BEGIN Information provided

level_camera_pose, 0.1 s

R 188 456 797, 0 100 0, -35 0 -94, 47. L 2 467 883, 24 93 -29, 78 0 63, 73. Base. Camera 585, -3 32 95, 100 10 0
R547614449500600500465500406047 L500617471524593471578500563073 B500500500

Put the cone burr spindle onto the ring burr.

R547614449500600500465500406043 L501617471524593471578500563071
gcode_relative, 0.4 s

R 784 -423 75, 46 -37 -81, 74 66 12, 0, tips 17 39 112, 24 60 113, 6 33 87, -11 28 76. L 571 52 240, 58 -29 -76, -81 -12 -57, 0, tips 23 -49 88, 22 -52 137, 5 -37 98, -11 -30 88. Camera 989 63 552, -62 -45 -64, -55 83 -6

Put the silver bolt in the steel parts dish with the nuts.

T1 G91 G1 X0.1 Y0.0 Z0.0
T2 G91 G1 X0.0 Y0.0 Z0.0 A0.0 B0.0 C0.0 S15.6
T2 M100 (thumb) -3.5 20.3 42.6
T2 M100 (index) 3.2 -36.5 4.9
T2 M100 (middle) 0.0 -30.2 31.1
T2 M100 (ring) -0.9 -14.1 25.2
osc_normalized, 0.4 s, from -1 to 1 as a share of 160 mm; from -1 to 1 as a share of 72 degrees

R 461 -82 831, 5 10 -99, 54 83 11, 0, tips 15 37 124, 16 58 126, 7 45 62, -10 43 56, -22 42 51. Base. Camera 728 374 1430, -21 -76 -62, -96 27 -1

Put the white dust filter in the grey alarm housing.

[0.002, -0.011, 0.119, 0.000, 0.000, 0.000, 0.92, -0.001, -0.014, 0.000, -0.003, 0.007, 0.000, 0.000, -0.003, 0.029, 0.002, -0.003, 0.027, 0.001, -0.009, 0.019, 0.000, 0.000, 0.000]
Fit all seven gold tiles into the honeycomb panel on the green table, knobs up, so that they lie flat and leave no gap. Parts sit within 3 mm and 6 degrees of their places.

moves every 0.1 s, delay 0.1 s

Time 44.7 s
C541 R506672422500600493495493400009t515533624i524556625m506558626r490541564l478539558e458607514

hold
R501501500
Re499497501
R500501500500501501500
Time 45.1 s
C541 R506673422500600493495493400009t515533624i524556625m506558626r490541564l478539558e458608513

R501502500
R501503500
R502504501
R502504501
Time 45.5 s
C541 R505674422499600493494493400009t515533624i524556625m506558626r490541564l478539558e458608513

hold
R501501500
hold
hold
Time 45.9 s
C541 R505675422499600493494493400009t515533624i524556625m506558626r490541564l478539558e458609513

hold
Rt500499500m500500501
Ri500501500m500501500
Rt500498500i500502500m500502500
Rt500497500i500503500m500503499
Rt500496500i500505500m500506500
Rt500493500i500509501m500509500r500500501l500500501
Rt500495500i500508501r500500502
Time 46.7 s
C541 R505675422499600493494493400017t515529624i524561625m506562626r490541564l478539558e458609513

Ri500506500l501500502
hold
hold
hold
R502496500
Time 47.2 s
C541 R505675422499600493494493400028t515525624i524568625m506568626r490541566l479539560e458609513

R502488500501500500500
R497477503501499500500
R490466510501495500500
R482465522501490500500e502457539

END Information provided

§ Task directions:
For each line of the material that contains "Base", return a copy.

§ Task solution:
R 188 456 797, 0 100 0, -35 0 -94, 47. L 2 467 883, 24 93 -29, 78 0 63, 73. Base. Camera 585, -3 32 95, 100 10 0
R 461 -82 831, 5 10 -99, 54 83 11, 0, tips 15 37 124, 16 58 126, 7 45 62, -10 43 56, -22 42 51. Base. Camera 728 374 1430, -21 -76 -62, -96 27 -1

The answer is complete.